Table 2.
Genotype | GCR rate*‡ | 95% confidence interval |
Telomere addition (clones analyzed) |
---|---|---|---|
WT | 1.0 ± 0.5† | 0.18–2.27 | 0% (10) † |
WT + MMC | 5 ± 4 | 2.52–11.5 | N.D. |
sgs1Δ | 16 ± 5† | 5.15–37.4 | 0% (15) † |
sgs1-KA | 14 ± 3 | 13.1–40.1 | 46±14% (24) |
hrq1Δ | 4 ± 2 | 3.19–12.6 | 77 ± 2.9% (26) |
hrq1Δ + MMC | 115 ± 30 | 89.6–188 | N.D. |
hrq1-KA | 5 ± 3 | 3.48–16.7 | 4.5 ± 3.9% (22) |
hrq1-KA + MMC | 132 ± 42 | 46.5–246 | N.D. |
pif1-m2 | 76 ± 8† | 36.4–125 | 93 ± 7.6% (56) † |
Gross-chromosomal rearrangement (GCR) rates are the average of ≥3 independent experiments and are normalized to the WT rate (1.5±0.7×10−10 events/generation). ± denotes standard deviation. + MMC denotes growth in media containing mitomycin C.

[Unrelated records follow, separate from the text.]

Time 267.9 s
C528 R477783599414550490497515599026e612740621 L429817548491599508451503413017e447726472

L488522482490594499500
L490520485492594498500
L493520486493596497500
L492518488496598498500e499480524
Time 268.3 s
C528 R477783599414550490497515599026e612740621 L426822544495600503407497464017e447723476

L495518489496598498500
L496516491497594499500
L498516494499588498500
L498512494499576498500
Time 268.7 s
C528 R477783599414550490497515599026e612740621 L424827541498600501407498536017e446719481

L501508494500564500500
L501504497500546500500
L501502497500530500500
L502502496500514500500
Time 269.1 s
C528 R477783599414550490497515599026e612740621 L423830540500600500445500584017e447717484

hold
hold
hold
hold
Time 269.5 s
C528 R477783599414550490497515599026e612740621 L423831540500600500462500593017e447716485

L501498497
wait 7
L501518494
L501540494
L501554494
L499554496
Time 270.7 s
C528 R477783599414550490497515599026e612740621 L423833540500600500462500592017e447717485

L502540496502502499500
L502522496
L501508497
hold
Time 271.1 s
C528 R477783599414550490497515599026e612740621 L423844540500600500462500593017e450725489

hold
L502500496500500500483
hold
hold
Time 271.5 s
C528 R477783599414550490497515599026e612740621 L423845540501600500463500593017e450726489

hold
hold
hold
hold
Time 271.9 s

p-values were calculated for the GCR rates for all pairwise combinations of strains. All mutant rates are significantly different from WT (p=0.025, sgs1Δ; p=0.020, sgs1-KA; p=0.043, hrq1Δ; p=0.048, hrq1-KA; and p<0.00005, pif1-m2). All rates are significantly different from pif1-m2 (all p≤0.008). The hrq1Δ and hrq1-KA GCR rates are not significantly different from either the sgs1Δ or sgs1-KA rates (all p≥0.078). For telomere additions, the frequency in pif1-m2 cells was significantly different from all other strains (all p<0.030), and the frequencies between hrq1Δ and hrq1-KA were also significantly different (p=0.0002).
Data from (Paeschke et al., 2013), though it was collected at the same time as the other data.